Stivers also mentioned contact tracing, which is work that local health departments conduct when a person gets a communicable and reportable disease, such as COVID-19. Health officials need to find out all the infected person’s contacts and notify and possibly quarantine them. The Kansas Department of Health and Environment is gearing up to help counties with contact tracing.

“That is just something that we have always done here and will continue to do,” Stivers said.

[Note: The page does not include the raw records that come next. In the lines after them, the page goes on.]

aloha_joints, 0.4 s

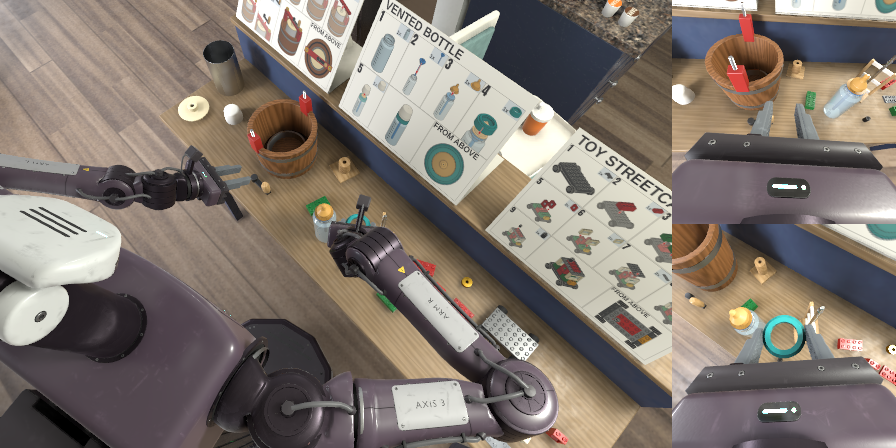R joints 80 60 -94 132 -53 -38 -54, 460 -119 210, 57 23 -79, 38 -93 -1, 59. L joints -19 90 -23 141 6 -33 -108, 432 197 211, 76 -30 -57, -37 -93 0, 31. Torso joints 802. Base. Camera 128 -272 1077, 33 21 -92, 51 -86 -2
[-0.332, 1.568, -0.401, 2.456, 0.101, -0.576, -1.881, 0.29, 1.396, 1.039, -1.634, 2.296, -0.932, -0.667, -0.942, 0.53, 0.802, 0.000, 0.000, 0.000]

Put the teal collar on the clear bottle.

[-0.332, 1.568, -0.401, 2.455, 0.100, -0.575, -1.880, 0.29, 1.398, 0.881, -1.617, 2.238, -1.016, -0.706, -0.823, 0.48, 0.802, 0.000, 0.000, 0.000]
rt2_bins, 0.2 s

Dr. John Wyrick, superintendent of Labette County USD 506, asked Stivers when the health department would allow students to return to school buildings.

“I am not sure on that yet,” Stivers said. The issue will need additional discussion, she said.

Morse said he still has hand sanitizer left from the 144 gallons the county purchased recently. If one of the health or law enforcement agencies in town needs it, he asked them to put in a request for it. He said he still has some masks left from the Kansas Division of Emergency Management. He encouraged health care facilities to continue to work with suppliers to get necessary equipment.

The statewide stay-at-home order will end at 12:01 a.m. May 4, but Morse said he had not yet heard if the governor wanted social distancing to continue.

Morse said he was going to transition his office to the recovery phase for the pandemic. He will still assist in getting needed supplies and help in other ways, including helping businesses with the paycheck program.

“This thing is still a ways from over, but I think we’re on the downhill side of it at this point,” Morse said.